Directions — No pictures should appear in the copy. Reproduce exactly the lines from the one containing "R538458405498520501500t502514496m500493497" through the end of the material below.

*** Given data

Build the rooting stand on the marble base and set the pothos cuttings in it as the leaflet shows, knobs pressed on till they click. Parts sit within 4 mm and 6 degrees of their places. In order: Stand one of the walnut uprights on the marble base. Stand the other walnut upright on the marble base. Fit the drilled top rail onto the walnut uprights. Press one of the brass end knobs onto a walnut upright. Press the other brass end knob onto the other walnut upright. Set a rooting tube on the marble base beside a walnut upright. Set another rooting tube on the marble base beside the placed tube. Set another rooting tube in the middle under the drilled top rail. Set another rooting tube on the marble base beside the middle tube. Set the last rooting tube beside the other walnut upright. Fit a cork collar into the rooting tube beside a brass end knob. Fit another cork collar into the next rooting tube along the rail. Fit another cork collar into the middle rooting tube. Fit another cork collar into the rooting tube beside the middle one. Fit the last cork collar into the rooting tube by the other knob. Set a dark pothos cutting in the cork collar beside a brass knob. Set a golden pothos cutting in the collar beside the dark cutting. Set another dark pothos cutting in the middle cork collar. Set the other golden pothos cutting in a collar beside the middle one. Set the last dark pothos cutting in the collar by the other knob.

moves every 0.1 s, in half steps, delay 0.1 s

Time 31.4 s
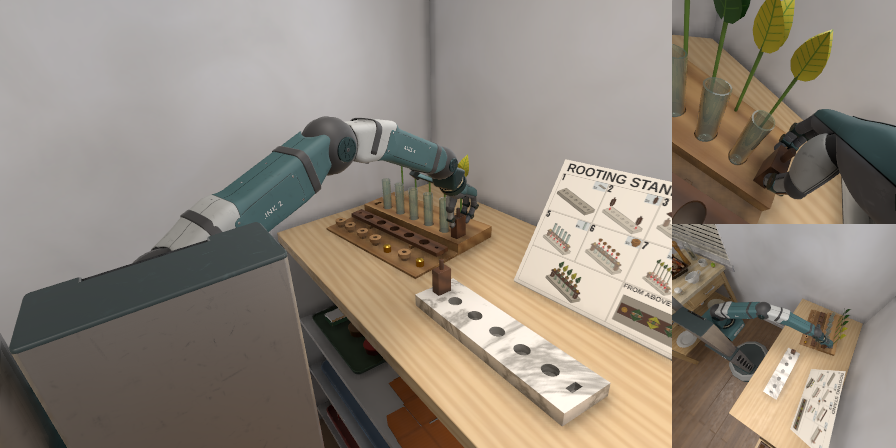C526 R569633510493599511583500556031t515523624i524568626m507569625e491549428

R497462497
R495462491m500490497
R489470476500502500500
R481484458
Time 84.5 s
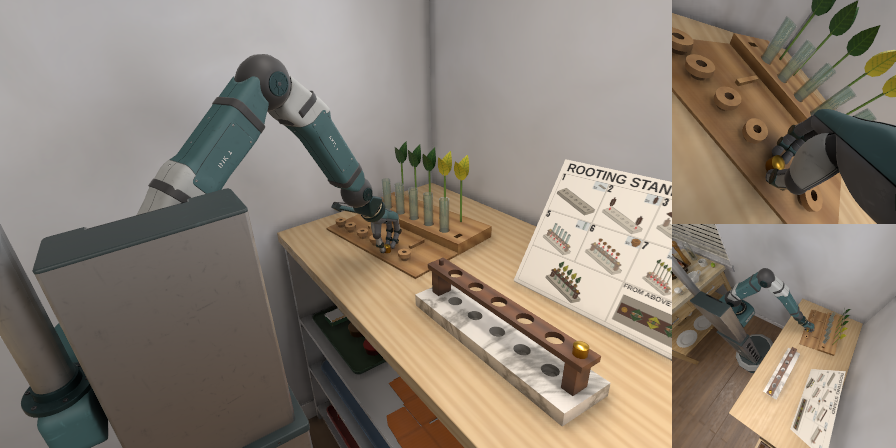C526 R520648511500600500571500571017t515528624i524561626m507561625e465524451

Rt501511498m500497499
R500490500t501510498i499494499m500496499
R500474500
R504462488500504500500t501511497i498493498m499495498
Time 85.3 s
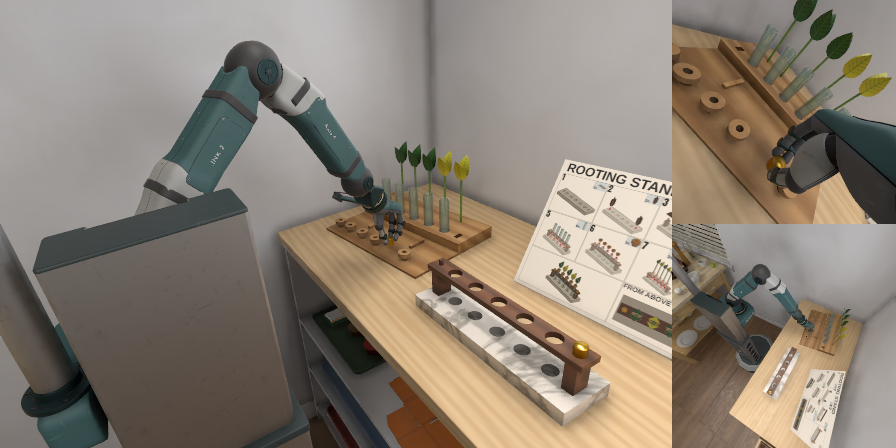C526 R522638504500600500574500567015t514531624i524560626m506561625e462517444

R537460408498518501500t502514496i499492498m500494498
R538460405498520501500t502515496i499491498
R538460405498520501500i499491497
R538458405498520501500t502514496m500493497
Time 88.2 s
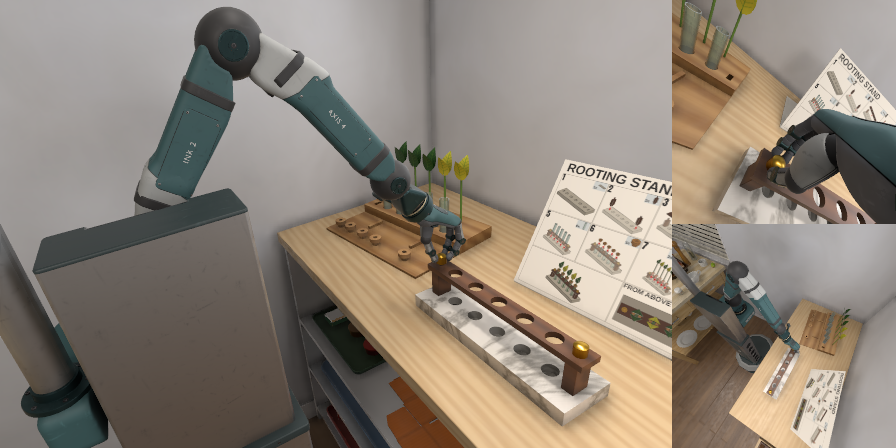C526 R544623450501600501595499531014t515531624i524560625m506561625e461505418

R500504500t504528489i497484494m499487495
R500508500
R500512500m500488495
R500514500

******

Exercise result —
R538458405498520501500t502514496m500493497
Time 88.2 s
C526 R544623450501600501595499531014t515531624i524560625m506561625e461505418

R500504500t504528489i497484494m499487495
R500508500
R500512500m500488495
R500514500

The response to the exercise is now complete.